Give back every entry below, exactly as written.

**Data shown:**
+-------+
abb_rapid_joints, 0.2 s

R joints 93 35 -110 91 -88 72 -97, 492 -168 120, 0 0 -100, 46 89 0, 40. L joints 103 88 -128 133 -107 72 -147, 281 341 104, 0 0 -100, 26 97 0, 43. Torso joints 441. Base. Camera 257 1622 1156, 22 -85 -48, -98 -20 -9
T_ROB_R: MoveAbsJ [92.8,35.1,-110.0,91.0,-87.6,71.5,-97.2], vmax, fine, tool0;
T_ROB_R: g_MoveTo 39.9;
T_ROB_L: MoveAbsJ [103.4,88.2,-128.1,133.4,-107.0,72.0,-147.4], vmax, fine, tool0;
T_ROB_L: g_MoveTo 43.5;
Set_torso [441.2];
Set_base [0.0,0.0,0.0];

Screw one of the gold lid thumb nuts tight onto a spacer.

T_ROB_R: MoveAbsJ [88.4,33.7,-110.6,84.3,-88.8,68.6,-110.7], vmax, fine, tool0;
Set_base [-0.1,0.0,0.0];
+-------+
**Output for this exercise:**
abb_rapid_joints, 0.2 s

R joints 93 35 -110 91 -88 72 -97, 492 -168 120, 0 0 -100, 46 89 0, 40. L joints 103 88 -128 133 -107 72 -147, 281 341 104, 0 0 -100, 26 97 0, 43. Torso joints 441. Base. Camera 257 1622 1156, 22 -85 -48, -98 -20 -9
T_ROB_R: MoveAbsJ [92.8,35.1,-110.0,91.0,-87.6,71.5,-97.2], vmax, fine, tool0;
T_ROB_R: g_MoveTo 39.9;
T_ROB_L: MoveAbsJ [103.4,88.2,-128.1,133.4,-107.0,72.0,-147.4], vmax, fine, tool0;
T_ROB_L: g_MoveTo 43.5;
Set_torso [441.2];
Set_base [0.0,0.0,0.0];

Screw one of the gold lid thumb nuts tight onto a spacer.

T_ROB_R: MoveAbsJ [88.4,33.7,-110.6,84.3,-88.8,68.6,-110.7], vmax, fine, tool0;
Set_base [-0.1,0.0,0.0];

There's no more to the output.